What can you sell on Etsy?
You can find an enormous array of products on Etsy, but the three most common types of goods according to Etsy’s own data are handmade items, vintage items, and craft supplies. Approximately 90% of items on the site fall under the handmade category, which can include any of the following (and more):
- Homemade clothing and jewelry
- Small-batch cosmetics
- Food, including everything from spice rubs to sourdough starters to cupcakes
- Live plants
- Home decor
- Pet goods like leashes and collars
- Home goods like plates, chopsticks, and pillows
If the item isn’t vintage or a craft supply, it must be made by the seller and list all people involved in the creation in the “About” section of the product.

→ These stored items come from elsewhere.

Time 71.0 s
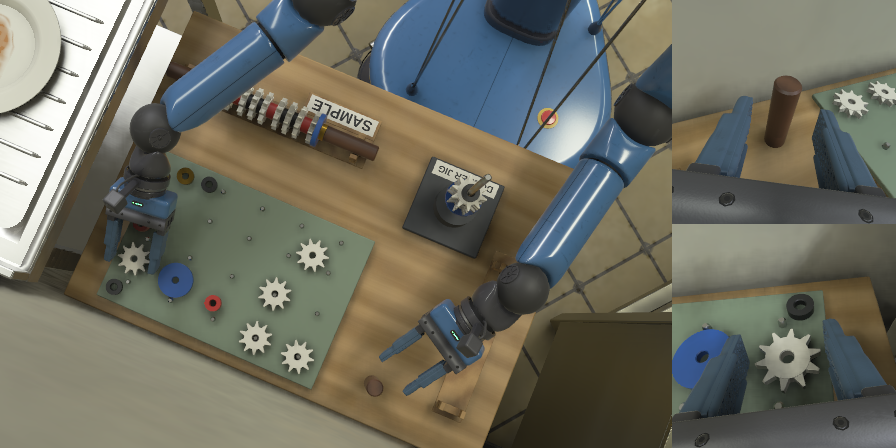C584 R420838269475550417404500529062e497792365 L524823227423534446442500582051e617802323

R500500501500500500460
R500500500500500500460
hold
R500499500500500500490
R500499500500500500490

There’s no drop shipping or curating of products to sell on the platform by third parties when it comes to handmade items, increasing authenticity.
Craft supplies can include party supplies and can be handmade, commercial, or vintage.
Note: You must also use your own original photographs in listings, even for commercial craft supplies. All photos need to really represent what the customer will purchase.
What can’t be sold on Etsy?
There are some things that cannot be sold on Etsy.
You cannot resell goods from other sellers on Etsy.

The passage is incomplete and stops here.